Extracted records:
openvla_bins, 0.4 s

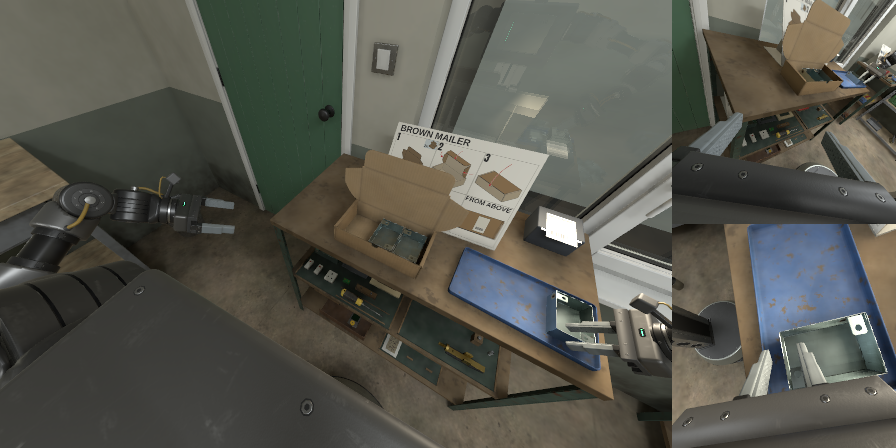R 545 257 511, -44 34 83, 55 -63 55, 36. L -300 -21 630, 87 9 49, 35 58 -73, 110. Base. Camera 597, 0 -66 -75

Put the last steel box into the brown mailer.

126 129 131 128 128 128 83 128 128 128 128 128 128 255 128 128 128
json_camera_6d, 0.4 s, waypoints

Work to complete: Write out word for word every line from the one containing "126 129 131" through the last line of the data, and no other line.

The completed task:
126 129 131 128 128 128 83 128 128 128 128 128 128 255 128 128 128
json_camera_6d, 0.4 s, waypoints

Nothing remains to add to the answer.